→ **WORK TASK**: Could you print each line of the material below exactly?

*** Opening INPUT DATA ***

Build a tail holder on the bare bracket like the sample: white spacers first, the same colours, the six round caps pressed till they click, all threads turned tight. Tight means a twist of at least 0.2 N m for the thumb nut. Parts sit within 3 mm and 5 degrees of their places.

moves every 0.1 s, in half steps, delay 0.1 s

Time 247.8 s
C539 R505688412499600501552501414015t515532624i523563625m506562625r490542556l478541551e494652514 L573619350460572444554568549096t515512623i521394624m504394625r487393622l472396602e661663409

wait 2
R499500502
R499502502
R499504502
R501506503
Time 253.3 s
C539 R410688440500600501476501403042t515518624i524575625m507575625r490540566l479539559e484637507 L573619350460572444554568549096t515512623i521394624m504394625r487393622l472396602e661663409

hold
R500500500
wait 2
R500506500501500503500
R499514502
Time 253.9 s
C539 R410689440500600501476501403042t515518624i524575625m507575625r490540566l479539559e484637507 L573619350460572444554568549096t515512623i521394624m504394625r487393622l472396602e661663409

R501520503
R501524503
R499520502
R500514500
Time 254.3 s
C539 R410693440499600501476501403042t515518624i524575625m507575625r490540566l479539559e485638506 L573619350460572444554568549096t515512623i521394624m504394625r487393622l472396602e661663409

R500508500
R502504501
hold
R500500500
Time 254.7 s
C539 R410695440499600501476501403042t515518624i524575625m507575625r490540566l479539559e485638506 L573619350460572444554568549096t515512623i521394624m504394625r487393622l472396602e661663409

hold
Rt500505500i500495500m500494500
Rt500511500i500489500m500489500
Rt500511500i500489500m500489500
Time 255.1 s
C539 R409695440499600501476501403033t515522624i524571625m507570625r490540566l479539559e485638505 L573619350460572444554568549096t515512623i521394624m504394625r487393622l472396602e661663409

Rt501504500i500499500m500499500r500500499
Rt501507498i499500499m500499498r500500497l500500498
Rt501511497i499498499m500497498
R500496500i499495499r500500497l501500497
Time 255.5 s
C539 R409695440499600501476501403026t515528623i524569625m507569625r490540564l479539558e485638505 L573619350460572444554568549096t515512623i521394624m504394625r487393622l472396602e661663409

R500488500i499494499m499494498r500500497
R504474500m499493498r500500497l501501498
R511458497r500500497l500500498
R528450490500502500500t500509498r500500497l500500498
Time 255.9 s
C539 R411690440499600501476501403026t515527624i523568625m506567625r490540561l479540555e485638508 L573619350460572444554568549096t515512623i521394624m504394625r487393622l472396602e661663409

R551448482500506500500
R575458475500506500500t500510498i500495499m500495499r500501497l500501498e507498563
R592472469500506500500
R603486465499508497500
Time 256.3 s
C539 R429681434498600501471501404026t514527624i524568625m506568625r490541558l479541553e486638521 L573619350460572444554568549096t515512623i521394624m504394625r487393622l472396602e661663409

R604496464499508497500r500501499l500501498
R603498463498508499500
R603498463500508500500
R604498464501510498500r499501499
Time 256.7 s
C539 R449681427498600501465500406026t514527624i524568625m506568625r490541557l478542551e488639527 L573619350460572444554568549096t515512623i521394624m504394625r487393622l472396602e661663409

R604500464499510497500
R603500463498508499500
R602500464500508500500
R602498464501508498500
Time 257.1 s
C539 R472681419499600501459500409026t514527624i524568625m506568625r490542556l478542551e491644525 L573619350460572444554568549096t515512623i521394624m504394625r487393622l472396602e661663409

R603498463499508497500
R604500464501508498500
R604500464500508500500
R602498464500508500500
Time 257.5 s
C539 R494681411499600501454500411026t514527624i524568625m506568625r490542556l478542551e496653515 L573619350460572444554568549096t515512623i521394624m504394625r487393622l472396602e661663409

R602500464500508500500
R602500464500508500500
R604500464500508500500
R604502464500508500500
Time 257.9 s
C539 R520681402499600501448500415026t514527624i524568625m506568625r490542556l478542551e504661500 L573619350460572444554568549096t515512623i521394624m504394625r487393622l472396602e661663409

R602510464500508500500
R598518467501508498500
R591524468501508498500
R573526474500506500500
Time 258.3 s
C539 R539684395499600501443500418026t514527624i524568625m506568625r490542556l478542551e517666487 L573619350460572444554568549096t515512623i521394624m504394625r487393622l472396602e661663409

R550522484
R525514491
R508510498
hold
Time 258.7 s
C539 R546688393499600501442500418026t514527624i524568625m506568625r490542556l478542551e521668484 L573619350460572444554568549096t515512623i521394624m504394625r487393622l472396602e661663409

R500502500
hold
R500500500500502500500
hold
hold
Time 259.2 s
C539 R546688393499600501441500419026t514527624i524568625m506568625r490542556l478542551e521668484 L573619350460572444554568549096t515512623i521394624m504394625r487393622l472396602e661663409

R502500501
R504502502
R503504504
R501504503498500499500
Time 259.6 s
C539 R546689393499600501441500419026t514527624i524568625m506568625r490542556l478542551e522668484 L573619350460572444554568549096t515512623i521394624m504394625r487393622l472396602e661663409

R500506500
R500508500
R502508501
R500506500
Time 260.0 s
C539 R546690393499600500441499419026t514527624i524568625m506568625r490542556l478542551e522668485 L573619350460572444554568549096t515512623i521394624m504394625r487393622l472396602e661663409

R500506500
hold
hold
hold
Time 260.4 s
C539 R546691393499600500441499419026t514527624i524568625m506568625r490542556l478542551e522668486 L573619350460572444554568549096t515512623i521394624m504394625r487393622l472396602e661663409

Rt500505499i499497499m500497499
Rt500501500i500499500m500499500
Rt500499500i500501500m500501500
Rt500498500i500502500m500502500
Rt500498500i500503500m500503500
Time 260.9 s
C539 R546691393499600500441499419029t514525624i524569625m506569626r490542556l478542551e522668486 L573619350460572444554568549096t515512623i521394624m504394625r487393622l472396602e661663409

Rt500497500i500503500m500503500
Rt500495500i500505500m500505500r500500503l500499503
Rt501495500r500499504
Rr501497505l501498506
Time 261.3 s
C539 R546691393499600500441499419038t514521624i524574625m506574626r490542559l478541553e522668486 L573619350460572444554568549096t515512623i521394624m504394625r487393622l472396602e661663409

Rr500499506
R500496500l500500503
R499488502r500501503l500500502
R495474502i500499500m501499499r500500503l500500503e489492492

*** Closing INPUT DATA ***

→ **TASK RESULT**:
Build a tail holder on the bare bracket like the sample: white spacers first, the same colours, the six round caps pressed till they click, all threads turned tight. Tight means a twist of at least 0.2 N m for the thumb nut. Parts sit within 3 mm and 5 degrees of their places.

moves every 0.1 s, in half steps, delay 0.1 s

Time 247.8 s
C539 R505688412499600501552501414015t515532624i523563625m506562625r490542556l478541551e494652514 L573619350460572444554568549096t515512623i521394624m504394625r487393622l472396602e661663409

wait 2
R499500502
R499502502
R499504502
R501506503
Time 253.3 s
C539 R410688440500600501476501403042t515518624i524575625m507575625r490540566l479539559e484637507 L573619350460572444554568549096t515512623i521394624m504394625r487393622l472396602e661663409

hold
R500500500
wait 2
R500506500501500503500
R499514502
Time 253.9 s
C539 R410689440500600501476501403042t515518624i524575625m507575625r490540566l479539559e484637507 L573619350460572444554568549096t515512623i521394624m504394625r487393622l472396602e661663409

R501520503
R501524503
R499520502
R500514500
Time 254.3 s
C539 R410693440499600501476501403042t515518624i524575625m507575625r490540566l479539559e485638506 L573619350460572444554568549096t515512623i521394624m504394625r487393622l472396602e661663409

R500508500
R502504501
hold
R500500500
Time 254.7 s
C539 R410695440499600501476501403042t515518624i524575625m507575625r490540566l479539559e485638506 L573619350460572444554568549096t515512623i521394624m504394625r487393622l472396602e661663409

hold
Rt500505500i500495500m500494500
Rt500511500i500489500m500489500
Rt500511500i500489500m500489500
Time 255.1 s
C539 R409695440499600501476501403033t515522624i524571625m507570625r490540566l479539559e485638505 L573619350460572444554568549096t515512623i521394624m504394625r487393622l472396602e661663409

Rt501504500i500499500m500499500r500500499
Rt501507498i499500499m500499498r500500497l500500498
Rt501511497i499498499m500497498
R500496500i499495499r500500497l501500497
Time 255.5 s
C539 R409695440499600501476501403026t515528623i524569625m507569625r490540564l479539558e485638505 L573619350460572444554568549096t515512623i521394624m504394625r487393622l472396602e661663409

R500488500i499494499m499494498r500500497
R504474500m499493498r500500497l501501498
R511458497r500500497l500500498
R528450490500502500500t500509498r500500497l500500498
Time 255.9 s
C539 R411690440499600501476501403026t515527624i523568625m506567625r490540561l479540555e485638508 L573619350460572444554568549096t515512623i521394624m504394625r487393622l472396602e661663409

R551448482500506500500
R575458475500506500500t500510498i500495499m500495499r500501497l500501498e507498563
R592472469500506500500
R603486465499508497500
Time 256.3 s
C539 R429681434498600501471501404026t514527624i524568625m506568625r490541558l479541553e486638521 L573619350460572444554568549096t515512623i521394624m504394625r487393622l472396602e661663409

R604496464499508497500r500501499l500501498
R603498463498508499500
R603498463500508500500
R604498464501510498500r499501499
Time 256.7 s
C539 R449681427498600501465500406026t514527624i524568625m506568625r490541557l478542551e488639527 L573619350460572444554568549096t515512623i521394624m504394625r487393622l472396602e661663409

R604500464499510497500
R603500463498508499500
R602500464500508500500
R602498464501508498500
Time 257.1 s
C539 R472681419499600501459500409026t514527624i524568625m506568625r490542556l478542551e491644525 L573619350460572444554568549096t515512623i521394624m504394625r487393622l472396602e661663409

R603498463499508497500
R604500464501508498500
R604500464500508500500
R602498464500508500500
Time 257.5 s
C539 R494681411499600501454500411026t514527624i524568625m506568625r490542556l478542551e496653515 L573619350460572444554568549096t515512623i521394624m504394625r487393622l472396602e661663409

R602500464500508500500
R602500464500508500500
R604500464500508500500
R604502464500508500500
Time 257.9 s
C539 R520681402499600501448500415026t514527624i524568625m506568625r490542556l478542551e504661500 L573619350460572444554568549096t515512623i521394624m504394625r487393622l472396602e661663409

R602510464500508500500
R598518467501508498500
R591524468501508498500
R573526474500506500500
Time 258.3 s
C539 R539684395499600501443500418026t514527624i524568625m506568625r490542556l478542551e517666487 L573619350460572444554568549096t515512623i521394624m504394625r487393622l472396602e661663409

R550522484
R525514491
R508510498
hold
Time 258.7 s
C539 R546688393499600501442500418026t514527624i524568625m506568625r490542556l478542551e521668484 L573619350460572444554568549096t515512623i521394624m504394625r487393622l472396602e661663409

R500502500
hold
R500500500500502500500
hold
hold
Time 259.2 s
C539 R546688393499600501441500419026t514527624i524568625m506568625r490542556l478542551e521668484 L573619350460572444554568549096t515512623i521394624m504394625r487393622l472396602e661663409

R502500501
R504502502
R503504504
R501504503498500499500
Time 259.6 s
C539 R546689393499600501441500419026t514527624i524568625m506568625r490542556l478542551e522668484 L573619350460572444554568549096t515512623i521394624m504394625r487393622l472396602e661663409

R500506500
R500508500
R502508501
R500506500
Time 260.0 s
C539 R546690393499600500441499419026t514527624i524568625m506568625r490542556l478542551e522668485 L573619350460572444554568549096t515512623i521394624m504394625r487393622l472396602e661663409

R500506500
hold
hold
hold
Time 260.4 s
C539 R546691393499600500441499419026t514527624i524568625m506568625r490542556l478542551e522668486 L573619350460572444554568549096t515512623i521394624m504394625r487393622l472396602e661663409

Rt500505499i499497499m500497499
Rt500501500i500499500m500499500
Rt500499500i500501500m500501500
Rt500498500i500502500m500502500
Rt500498500i500503500m500503500
Time 260.9 s
C539 R546691393499600500441499419029t514525624i524569625m506569626r490542556l478542551e522668486 L573619350460572444554568549096t515512623i521394624m504394625r487393622l472396602e661663409

Rt500497500i500503500m500503500
Rt500495500i500505500m500505500r500500503l500499503
Rt501495500r500499504
Rr501497505l501498506
Time 261.3 s
C539 R546691393499600500441499419038t514521624i524574625m506574626r490542559l478541553e522668486 L573619350460572444554568549096t515512623i521394624m504394625r487393622l472396602e661663409

Rr500499506
R500496500l500500503
R499488502r500501503l500500502
R495474502i500499500m501499499r500500503l500500503e489492492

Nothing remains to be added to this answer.